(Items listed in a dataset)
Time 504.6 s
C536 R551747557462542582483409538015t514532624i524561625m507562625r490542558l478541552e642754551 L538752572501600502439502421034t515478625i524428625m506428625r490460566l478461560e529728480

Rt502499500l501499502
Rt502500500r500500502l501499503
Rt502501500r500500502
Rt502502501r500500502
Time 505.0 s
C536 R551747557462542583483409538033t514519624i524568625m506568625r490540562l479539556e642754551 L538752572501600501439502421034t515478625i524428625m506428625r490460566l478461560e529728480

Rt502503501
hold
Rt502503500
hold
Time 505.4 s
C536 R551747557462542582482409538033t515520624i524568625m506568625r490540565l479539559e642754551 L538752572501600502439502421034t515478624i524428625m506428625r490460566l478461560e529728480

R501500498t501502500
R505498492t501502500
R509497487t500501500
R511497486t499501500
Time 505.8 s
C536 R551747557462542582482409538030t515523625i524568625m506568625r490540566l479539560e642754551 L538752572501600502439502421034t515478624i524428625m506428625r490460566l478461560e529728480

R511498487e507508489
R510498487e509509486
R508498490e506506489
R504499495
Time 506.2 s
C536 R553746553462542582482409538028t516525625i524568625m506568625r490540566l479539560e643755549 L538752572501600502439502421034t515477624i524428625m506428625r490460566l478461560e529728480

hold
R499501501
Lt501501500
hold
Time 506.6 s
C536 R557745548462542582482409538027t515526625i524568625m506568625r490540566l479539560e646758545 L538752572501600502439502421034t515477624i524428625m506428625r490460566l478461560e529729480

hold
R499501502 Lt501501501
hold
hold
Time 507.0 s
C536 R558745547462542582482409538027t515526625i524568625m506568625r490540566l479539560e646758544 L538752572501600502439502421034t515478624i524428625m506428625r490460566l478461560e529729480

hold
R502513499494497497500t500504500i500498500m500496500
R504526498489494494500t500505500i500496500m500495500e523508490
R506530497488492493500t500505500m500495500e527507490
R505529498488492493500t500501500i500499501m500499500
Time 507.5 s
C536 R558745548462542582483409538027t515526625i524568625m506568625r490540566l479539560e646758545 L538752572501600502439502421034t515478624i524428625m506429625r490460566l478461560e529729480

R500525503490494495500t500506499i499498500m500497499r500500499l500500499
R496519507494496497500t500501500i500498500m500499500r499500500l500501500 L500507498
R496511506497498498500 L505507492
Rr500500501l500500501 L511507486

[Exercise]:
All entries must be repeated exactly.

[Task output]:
Time 504.6 s
C536 R551747557462542582483409538015t514532624i524561625m507562625r490542558l478541552e642754551 L538752572501600502439502421034t515478625i524428625m506428625r490460566l478461560e529728480

Rt502499500l501499502
Rt502500500r500500502l501499503
Rt502501500r500500502
Rt502502501r500500502
Time 505.0 s
C536 R551747557462542583483409538033t514519624i524568625m506568625r490540562l479539556e642754551 L538752572501600501439502421034t515478625i524428625m506428625r490460566l478461560e529728480

Rt502503501
hold
Rt502503500
hold
Time 505.4 s
C536 R551747557462542582482409538033t515520624i524568625m506568625r490540565l479539559e642754551 L538752572501600502439502421034t515478624i524428625m506428625r490460566l478461560e529728480

R501500498t501502500
R505498492t501502500
R509497487t500501500
R511497486t499501500
Time 505.8 s
C536 R551747557462542582482409538030t515523625i524568625m506568625r490540566l479539560e642754551 L538752572501600502439502421034t515478624i524428625m506428625r490460566l478461560e529728480

R511498487e507508489
R510498487e509509486
R508498490e506506489
R504499495
Time 506.2 s
C536 R553746553462542582482409538028t516525625i524568625m506568625r490540566l479539560e643755549 L538752572501600502439502421034t515477624i524428625m506428625r490460566l478461560e529728480

hold
R499501501
Lt501501500
hold
Time 506.6 s
C536 R557745548462542582482409538027t515526625i524568625m506568625r490540566l479539560e646758545 L538752572501600502439502421034t515477624i524428625m506428625r490460566l478461560e529729480

hold
R499501502 Lt501501501
hold
hold
Time 507.0 s
C536 R558745547462542582482409538027t515526625i524568625m506568625r490540566l479539560e646758544 L538752572501600502439502421034t515478624i524428625m506428625r490460566l478461560e529729480

hold
R502513499494497497500t500504500i500498500m500496500
R504526498489494494500t500505500i500496500m500495500e523508490
R506530497488492493500t500505500m500495500e527507490
R505529498488492493500t500501500i500499501m500499500
Time 507.5 s
C536 R558745548462542582483409538027t515526625i524568625m506568625r490540566l479539560e646758545 L538752572501600502439502421034t515478624i524428625m506429625r490460566l478461560e529729480

R500525503490494495500t500506499i499498500m500497499r500500499l500500499
R496519507494496497500t500501500i500498500m500499500r499500500l500501500 L500507498
R496511506497498498500 L505507492
Rr500500501l500500501 L511507486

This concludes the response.